Being a young teenage girl is hard. In school, you try to define your social status and find your “clique.” You want to fit in with the other girls while you’re riddled with that awkward stage which includes puberty, periods, botched haircuts, braces, and more. And as a young teenage girl trying to figure out your place in the world, having positive friendships with other girls is essential, but it was something I didn’t have at that age which was hard to deal with. Was I not good enough? Was I not popular enough? Was something wrong with me? Those are all questions that I would ask myself every day.
Don’t get me wrong, I did have a couple of core friends I grew up with who treated me the way I deserved to be treated. We went through the awkward stages of our teenage years together, they included me in all of the plans and they made me feel loved and like I belonged. They never made me question my value. They are still my best friends to this day.

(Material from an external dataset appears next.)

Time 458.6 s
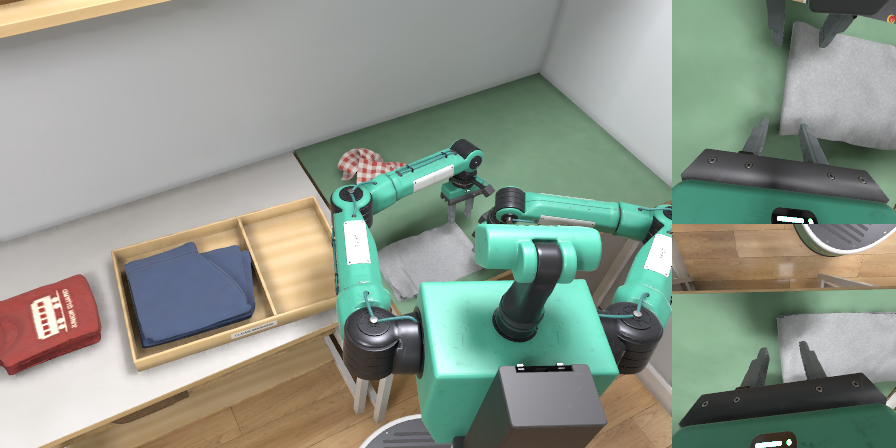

I was nervous about coming to college and leaving those friends behind. I was worried that it would feel like eighth grade all over again and that I wouldn’t find a group of girls that I could call my best friends. At first, it was a little nerve-wracking trying to make friends. I was trying to impress everyone I met, but I was also trying to be myself at the same time.
It wasn’t long until I found girls that I knew would become my best friends. We would spend our days in between our Zoom classes hanging out with each other. Multiple nights a week we would all gather in whoever had the biggest room to watch movies, play games, share stories, get dinner together and more. I had found a group of girls that made me feel like I could unapologetically be myself, and I didn’t have to pretend to be someone I’m not in order to feel accepted and loved. Flash forward to two years later, and some of them are now my roommates.
The bond I have with my three roommates is something I never thought I would experience before. We spend every day together, either hanging out in our living room or watching the same handful of movies we love. We could spend hours just sitting on the floor of someone’s room just laughing and talking about anything and everything. When we go out, we help each other pick outfits and ask each other what we should do with our hair. When it’s someone’s birthday, we decorate the house with balloons and decorations to let them know they are celebrated and loved. We motivate each other to take care of ourselves and we always end our days with a “Goodnight, I love you.”
I don’t know what I would do without them.
Like any normal friendship, there are ups and downs. I would be lying if I said there weren’t times in my friend group when we go through a rough patch. However, the bond and love we share for one another always get us through, no matter what.
What I’ve learned from the group of girls I call my best friends is that I am valued in my friendships. They make me feel loved and heard. They accept all the weird, sad, anxious, and goofy sides of me and never make me feel like I have to change in order to be accepted. They also taught me that my eighth-grade self, who was constantly left out and bullied, deserved to have loving and meaningful friendships and that I’m valuable.
Not everything is sunshine and rainbows all of the time, but I will forever be grateful for the friends I have in my life now, and I hope they stay around for a long time.